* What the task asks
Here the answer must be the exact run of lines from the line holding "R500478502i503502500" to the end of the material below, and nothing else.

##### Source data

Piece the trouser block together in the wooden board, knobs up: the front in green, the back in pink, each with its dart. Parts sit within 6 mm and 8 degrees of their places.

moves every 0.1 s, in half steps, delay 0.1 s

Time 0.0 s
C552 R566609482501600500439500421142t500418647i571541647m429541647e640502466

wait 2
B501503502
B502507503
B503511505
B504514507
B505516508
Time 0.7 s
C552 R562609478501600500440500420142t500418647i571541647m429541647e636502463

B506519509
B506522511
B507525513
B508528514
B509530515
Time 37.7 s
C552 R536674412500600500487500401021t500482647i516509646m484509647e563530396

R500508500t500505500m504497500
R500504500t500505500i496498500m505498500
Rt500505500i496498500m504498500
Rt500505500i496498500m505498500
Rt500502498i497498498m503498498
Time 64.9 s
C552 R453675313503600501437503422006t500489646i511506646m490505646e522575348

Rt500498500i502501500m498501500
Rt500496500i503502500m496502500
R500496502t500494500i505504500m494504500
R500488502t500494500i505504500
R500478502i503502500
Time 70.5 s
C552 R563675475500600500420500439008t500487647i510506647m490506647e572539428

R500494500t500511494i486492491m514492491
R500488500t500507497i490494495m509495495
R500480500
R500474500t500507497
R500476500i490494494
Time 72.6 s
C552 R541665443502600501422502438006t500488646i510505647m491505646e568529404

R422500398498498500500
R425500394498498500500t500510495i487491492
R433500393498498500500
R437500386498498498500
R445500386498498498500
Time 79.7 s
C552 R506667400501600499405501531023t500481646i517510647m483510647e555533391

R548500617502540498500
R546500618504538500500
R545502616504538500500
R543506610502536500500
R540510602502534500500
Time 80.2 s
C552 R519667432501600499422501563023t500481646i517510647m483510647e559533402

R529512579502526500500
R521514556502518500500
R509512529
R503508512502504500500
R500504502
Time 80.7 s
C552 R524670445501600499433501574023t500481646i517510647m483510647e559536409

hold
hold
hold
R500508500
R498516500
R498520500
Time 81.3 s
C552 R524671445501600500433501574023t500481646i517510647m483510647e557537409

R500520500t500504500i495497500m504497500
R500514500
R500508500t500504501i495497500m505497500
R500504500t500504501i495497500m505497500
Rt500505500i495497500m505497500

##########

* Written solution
R500478502i503502500
Time 70.5 s
C552 R563675475500600500420500439008t500487647i510506647m490506647e572539428

R500494500t500511494i486492491m514492491
R500488500t500507497i490494495m509495495
R500480500
R500474500t500507497
R500476500i490494494
Time 72.6 s
C552 R541665443502600501422502438006t500488646i510505647m491505646e568529404

R422500398498498500500
R425500394498498500500t500510495i487491492
R433500393498498500500
R437500386498498498500
R445500386498498498500
Time 79.7 s
C552 R506667400501600499405501531023t500481646i517510647m483510647e555533391

R548500617502540498500
R546500618504538500500
R545502616504538500500
R543506610502536500500
R540510602502534500500
Time 80.2 s
C552 R519667432501600499422501563023t500481646i517510647m483510647e559533402

R529512579502526500500
R521514556502518500500
R509512529
R503508512502504500500
R500504502
Time 80.7 s
C552 R524670445501600499433501574023t500481646i517510647m483510647e559536409

hold
hold
hold
R500508500
R498516500
R498520500
Time 81.3 s
C552 R524671445501600500433501574023t500481646i517510647m483510647e557537409

R500520500t500504500i495497500m504497500
R500514500
R500508500t500504501i495497500m505497500
R500504500t500504501i495497500m505497500
Rt500505500i495497500m505497500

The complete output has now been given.